Increased clarity in model reporting would be of great benefit to both the creators of ABMs and their audience. While many papers included detailed supplementary materials for additional results, project descriptions and calibration, validation, sensitivity analysis and optimization techniques, the intricacies of these techniques often unclear. A protocol exists for the description of ABMs [
130], and models that used it [
21,
31,
76] were simple to understand and appeared easily replicable by external groups. Further transparency includes sharing of the mathematics and code [
76] of models. These small steps in documentation would allow for increased verification and validation of models, as well as increasing opportunities for collaboration between modelling groups.

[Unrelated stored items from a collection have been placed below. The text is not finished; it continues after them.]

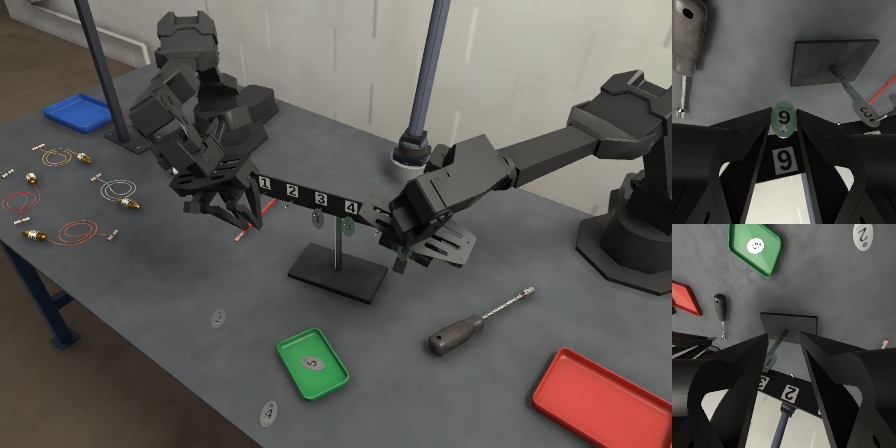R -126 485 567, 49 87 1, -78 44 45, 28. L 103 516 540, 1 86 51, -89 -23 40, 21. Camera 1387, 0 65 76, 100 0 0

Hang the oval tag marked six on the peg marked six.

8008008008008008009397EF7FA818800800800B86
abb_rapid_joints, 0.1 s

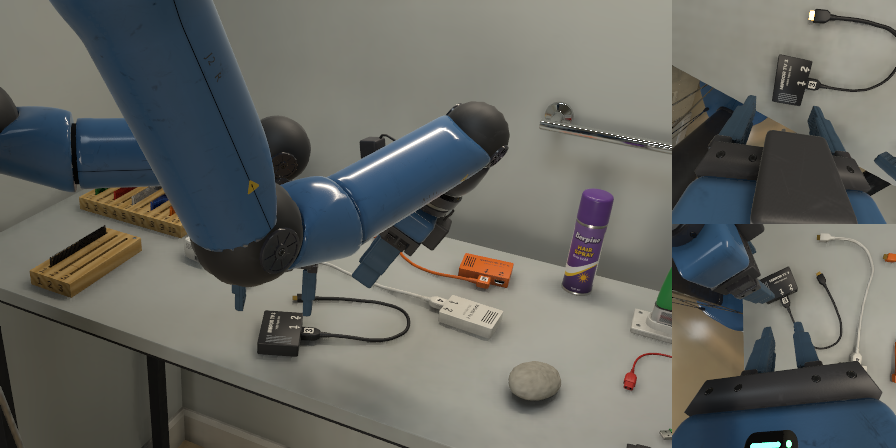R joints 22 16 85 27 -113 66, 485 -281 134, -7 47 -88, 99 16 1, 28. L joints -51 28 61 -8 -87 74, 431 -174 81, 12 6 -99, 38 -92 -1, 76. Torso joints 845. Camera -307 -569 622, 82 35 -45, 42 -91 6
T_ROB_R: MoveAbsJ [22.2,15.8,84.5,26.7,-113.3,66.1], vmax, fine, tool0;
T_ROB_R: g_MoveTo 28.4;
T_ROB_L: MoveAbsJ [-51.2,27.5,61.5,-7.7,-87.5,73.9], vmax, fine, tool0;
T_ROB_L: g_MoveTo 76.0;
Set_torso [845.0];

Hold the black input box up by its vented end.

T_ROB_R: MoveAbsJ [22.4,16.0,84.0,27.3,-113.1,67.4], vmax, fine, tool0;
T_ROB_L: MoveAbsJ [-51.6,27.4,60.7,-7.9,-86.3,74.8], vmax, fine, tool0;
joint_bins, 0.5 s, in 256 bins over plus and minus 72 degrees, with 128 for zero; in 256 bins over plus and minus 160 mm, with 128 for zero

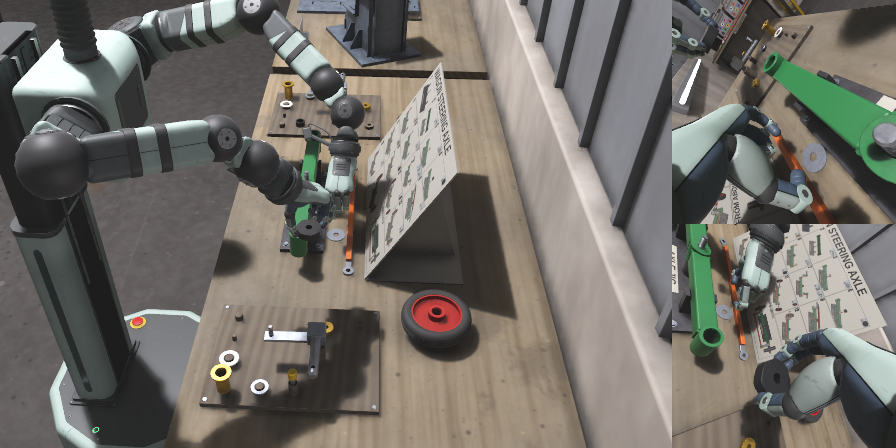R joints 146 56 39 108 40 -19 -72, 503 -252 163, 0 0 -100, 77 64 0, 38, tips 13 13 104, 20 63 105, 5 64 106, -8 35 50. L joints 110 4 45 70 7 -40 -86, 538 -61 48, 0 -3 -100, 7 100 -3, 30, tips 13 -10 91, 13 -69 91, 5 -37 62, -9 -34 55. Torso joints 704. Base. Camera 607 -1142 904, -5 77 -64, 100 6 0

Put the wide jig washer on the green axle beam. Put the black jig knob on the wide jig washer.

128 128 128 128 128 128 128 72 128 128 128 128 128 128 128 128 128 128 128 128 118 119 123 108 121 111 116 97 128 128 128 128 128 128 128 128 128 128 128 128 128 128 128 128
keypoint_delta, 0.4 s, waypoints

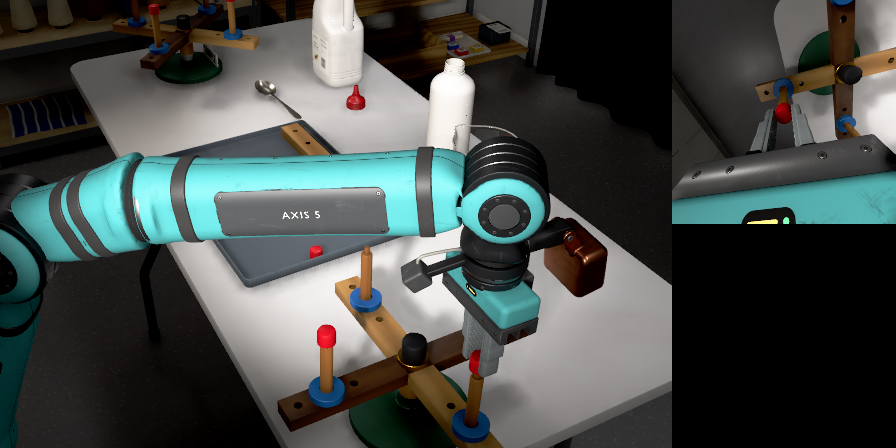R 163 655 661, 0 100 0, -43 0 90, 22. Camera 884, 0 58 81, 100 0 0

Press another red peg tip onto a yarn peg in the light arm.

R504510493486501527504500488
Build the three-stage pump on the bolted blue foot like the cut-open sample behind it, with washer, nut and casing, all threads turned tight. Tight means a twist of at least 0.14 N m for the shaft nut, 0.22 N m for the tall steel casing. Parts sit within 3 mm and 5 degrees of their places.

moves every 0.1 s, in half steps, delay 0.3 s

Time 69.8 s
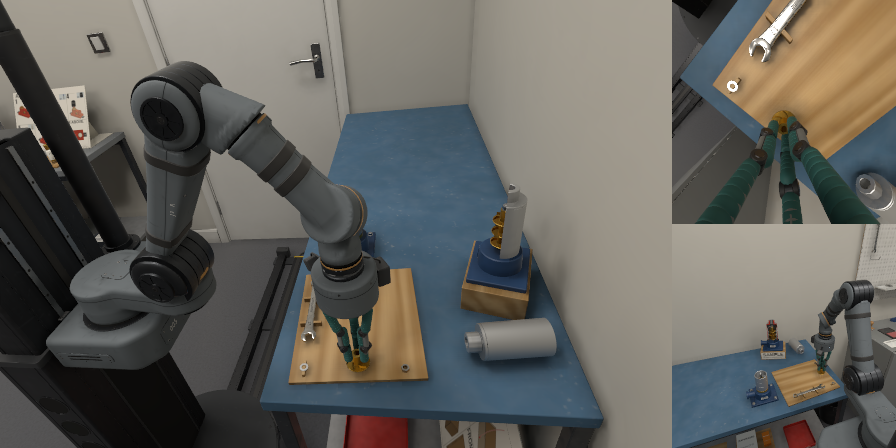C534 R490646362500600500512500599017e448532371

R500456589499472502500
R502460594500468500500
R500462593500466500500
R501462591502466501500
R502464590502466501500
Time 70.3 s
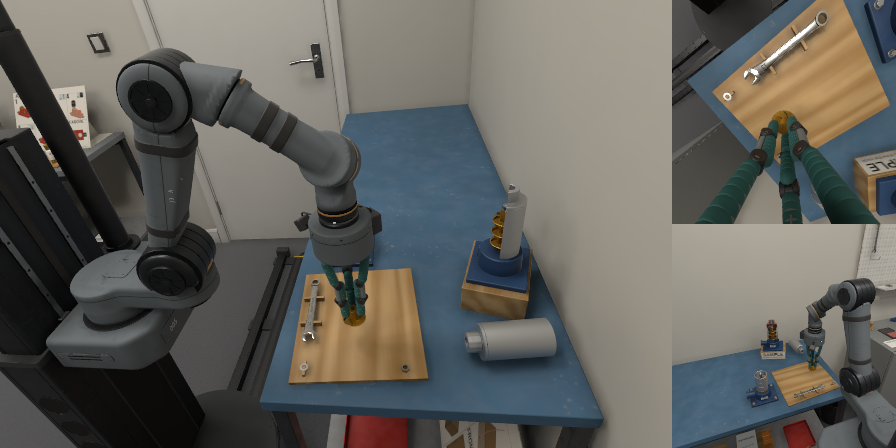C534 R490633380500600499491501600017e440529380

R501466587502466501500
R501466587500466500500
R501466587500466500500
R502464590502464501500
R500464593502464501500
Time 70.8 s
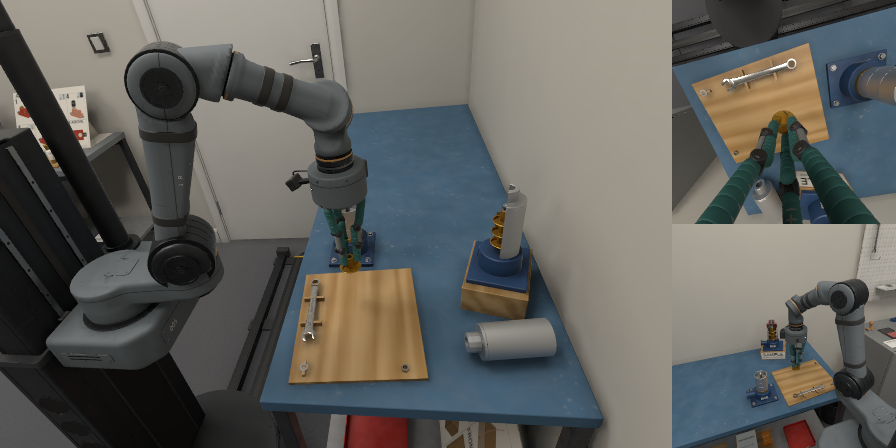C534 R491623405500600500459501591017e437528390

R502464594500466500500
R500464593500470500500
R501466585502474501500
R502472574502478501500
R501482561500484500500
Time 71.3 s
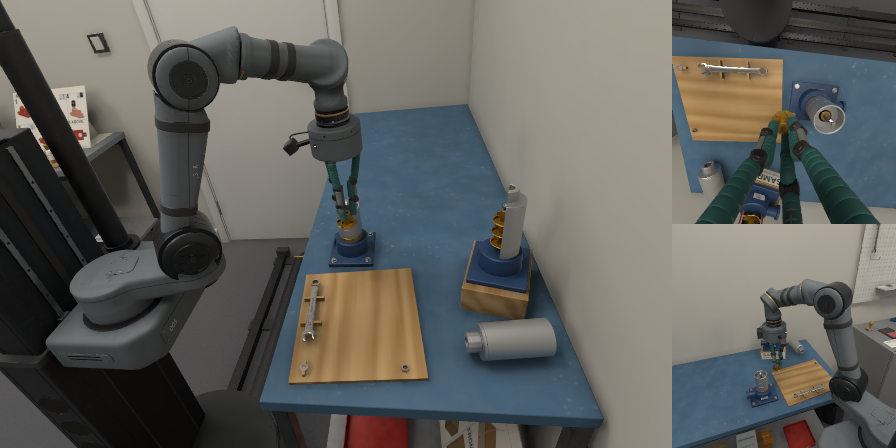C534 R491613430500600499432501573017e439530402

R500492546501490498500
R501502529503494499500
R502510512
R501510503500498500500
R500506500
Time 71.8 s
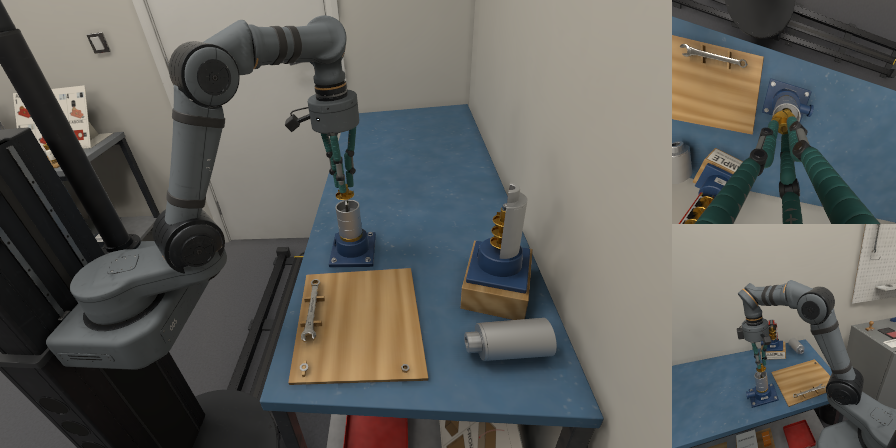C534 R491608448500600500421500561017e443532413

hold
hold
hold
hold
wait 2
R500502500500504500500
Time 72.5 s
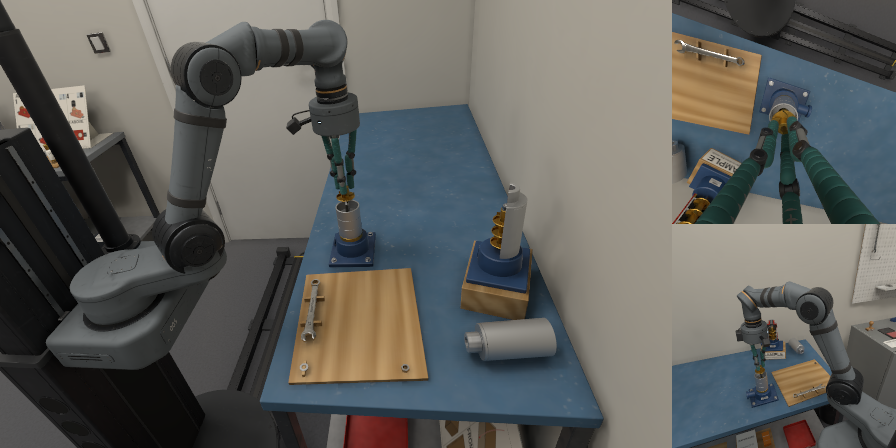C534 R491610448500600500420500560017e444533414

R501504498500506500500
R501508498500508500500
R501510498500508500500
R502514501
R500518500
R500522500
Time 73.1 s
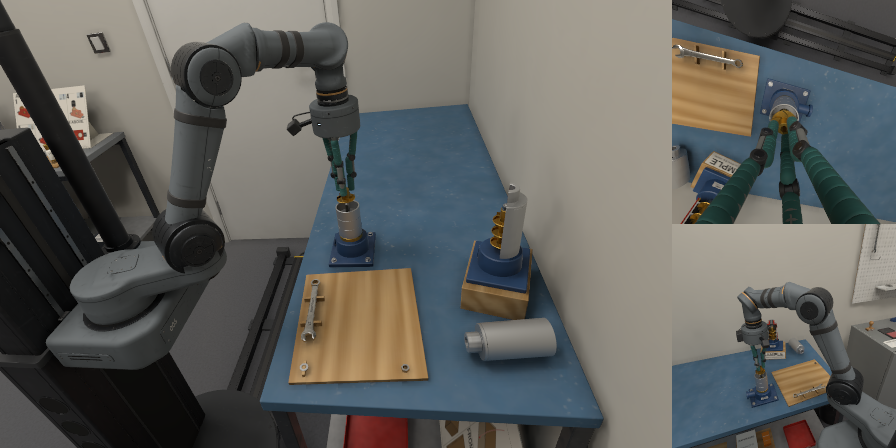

Beyond individual models, ensemble modelling is an important tool for generating robust conclusions about malaria transmission. A review of ebola models advocated for an ensemble modelling approach that adequately compares state-of-the-art models, but also allows for model diversity [
131]. For malaria models built for similar purposes (for example, to estimate certain parameters of interest, or to predict the value of an intervention), both inter- and intra-model comparison has been conducted. In some cases, two or three interventions have been simultaneously assessed using this approach [
110,
114,
115]. The next steps for ensemble and consensus modelling may include more interventions, spatial modelling, and developing techniques to determine which models are most appropriate when ensemble members differ in parameter estimates or outputs.